Julia design philosophy is more like: A limitation is only imposed if it helps codegen, not to protect junior devs from mistakes.
Afaiu the only justification for keeping inner constructors (as opposed to factory methods) is: If you have a non-isbits type, then codegen wants to know which reference fields are potentially uninitialized:
julia> mutable struct foo
a
foo(x) = new(x)
foo()=new()
end
julia> mutable struct bar
a
bar(x) = new(x)
end
julia> function kill(x)
ptr = reinterpret(Ptr{Int}, pointer_from_objref(x))
unsafe_store!(ptr, 0)
nothing
end
julia> access(x)=x.a
julia> f=foo(1); kill(f); access(f)
ERROR: UndefRefError: access to undefined reference
julia> b=bar(1); kill(b); access(b)
signal (11): Segmentation fault
The primary real-world use of inner constructors that I have seen in julia is to establish ownership of external resources in wrapper objects: The inner constructor establishes finalizer code that frees the external resource once the wrapper object has been reclaimed. Since this doesn’t establish useful invariants that the compiler understands, I am not happy about such unforced use of this rather obscure language feature – but I guess that’s a style question.

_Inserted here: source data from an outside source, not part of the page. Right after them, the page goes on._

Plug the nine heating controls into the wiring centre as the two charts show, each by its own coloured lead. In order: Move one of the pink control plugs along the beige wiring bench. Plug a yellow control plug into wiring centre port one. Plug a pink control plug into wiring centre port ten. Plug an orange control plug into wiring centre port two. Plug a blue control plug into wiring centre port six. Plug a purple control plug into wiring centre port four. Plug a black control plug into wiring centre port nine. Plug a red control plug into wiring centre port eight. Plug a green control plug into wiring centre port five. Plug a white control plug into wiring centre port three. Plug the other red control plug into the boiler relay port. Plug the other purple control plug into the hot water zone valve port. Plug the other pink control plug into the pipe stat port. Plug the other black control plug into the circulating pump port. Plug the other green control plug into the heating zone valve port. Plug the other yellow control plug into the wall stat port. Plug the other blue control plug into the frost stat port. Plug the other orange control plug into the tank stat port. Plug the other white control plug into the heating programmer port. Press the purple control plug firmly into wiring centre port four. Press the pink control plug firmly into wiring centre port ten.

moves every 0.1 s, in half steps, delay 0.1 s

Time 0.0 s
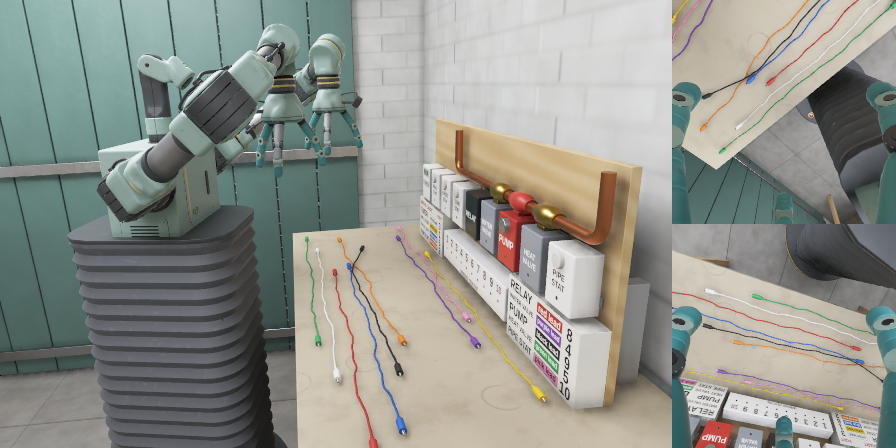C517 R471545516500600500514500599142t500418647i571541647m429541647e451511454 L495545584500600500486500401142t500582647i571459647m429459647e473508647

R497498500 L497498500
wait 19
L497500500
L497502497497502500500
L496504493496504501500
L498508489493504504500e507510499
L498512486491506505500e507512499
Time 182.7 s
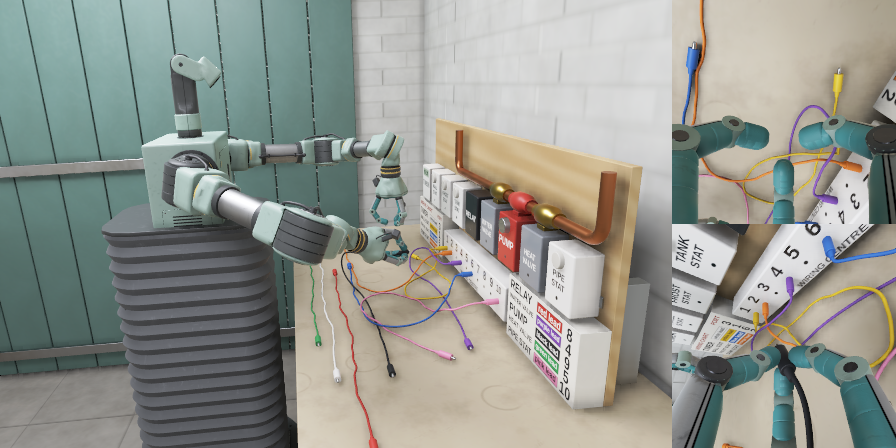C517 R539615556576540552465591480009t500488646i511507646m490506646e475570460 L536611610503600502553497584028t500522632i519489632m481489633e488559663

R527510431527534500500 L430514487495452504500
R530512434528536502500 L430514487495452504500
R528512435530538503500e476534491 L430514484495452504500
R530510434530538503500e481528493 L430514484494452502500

I am not sure about this — AFAIK not a whole lot of languages even face this choice.
The issue is, broadly, the following: for a given bits type T, the user designates some bit patterns as “valid” (technically, the inner constructor verifies this).
Given a mutable container of eltypeT, the language cannot readily produce “valid” instance (that may be an intractable problem in general), so the user would have to provide a way to generate a “valid” instance via a designated API. In generic code this quickly becomes cumbersome. This instance may just be overwritten in a typical application.